The Klaveness case follows the recent High Court FFA/ISDA contract case of Marine Trade SA v Pioneer Freight Futures Co Ltd [2009] EWHC 2656 (Comm); [2009] All ER (D) 30 (Nov), which also involved PFF. In that case Flaux J considered the consequences of the insolvency of one of the parties to an FFA contract on the obligations of the parties to pay under the contract. In particular, it involved analysis of the operation of section 2(a)(iii) of the ISDA Master Agreement and the circumstances in which a party is no longer obliged to pay when the other party is insolvent because of there being an Event of Default or Potential Event of Default.
The Klaveness case also involves judicial analysis of section 2(a)(iii) of the ISDA Master Agreement and whether there was an Event of Default or Potential Event of Default. However, this was not in relation to insolvency but in the circumstances where the parties had agreed to alter or suspend their contractual obligations.

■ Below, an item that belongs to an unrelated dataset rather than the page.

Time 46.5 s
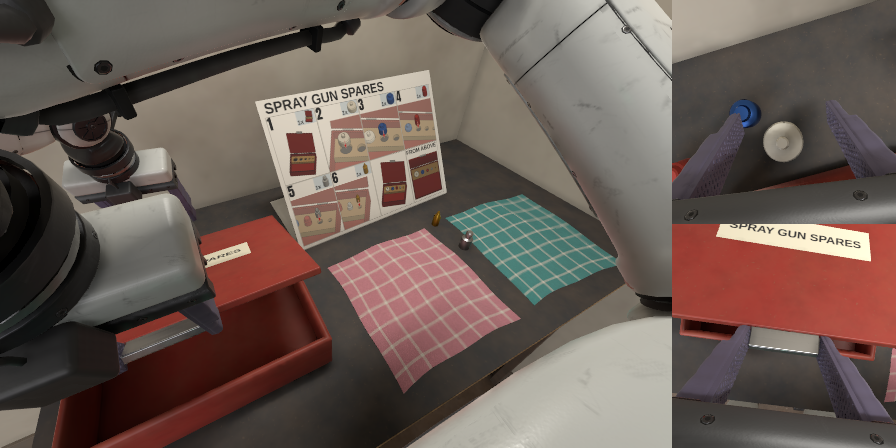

The significance of the Klaveness case is that it involves judicial consideration of the circumstances in which the parties are able to alter or suspend the operation of the terms of the FFA contracts without the need for this to be in writing.
Specifically, it recognises that: (i) the parties are able to suspend the operation of a Settlement sum through a collateral oral contract notwithstanding the requirement at section 9(b) of the ISDA Master Agreement that any "amendment, modification or waiver" be in writing; and (ii) that the parties are able to agree to set-off sums from different calendar months under a collateral oral contract notwithstanding the requirement of clause 8(b) of the FFA contract that the agreement to set-off must be in writing. The case is also significant in that it recognises the effect of equity, and in particular the principle of forbearance, on the parties' obligations under the FFA/ISDA contractual regime.
It is anticipated that both the Klaveness case and the Marine Trade case will provide invaluable assistance and guidance to commercial parties trading on the standard form FFA contract and ISDA Master Agreement on the meaning and effect of those terms.
Aside from its importance to ISDA-using commercial parties, the Klaveness case is of importance on a more general point of legal principle. Christopher Clarke J decided that despite section 9(b), which provided that "No amendment, modification or waiver in respect of this Agreement will be effective unless in writing", a collateral oral contract had the effect of altering the agreement between the parties. The only prior caselaw on this issue was an unreported Court of Appeal decision in relation to a summary judgment application: I-Way Ltd v World Online Telecom UK Ltd [2002] EWCA Civ 413. The Klaveness case provides clarity and guidance on this issue.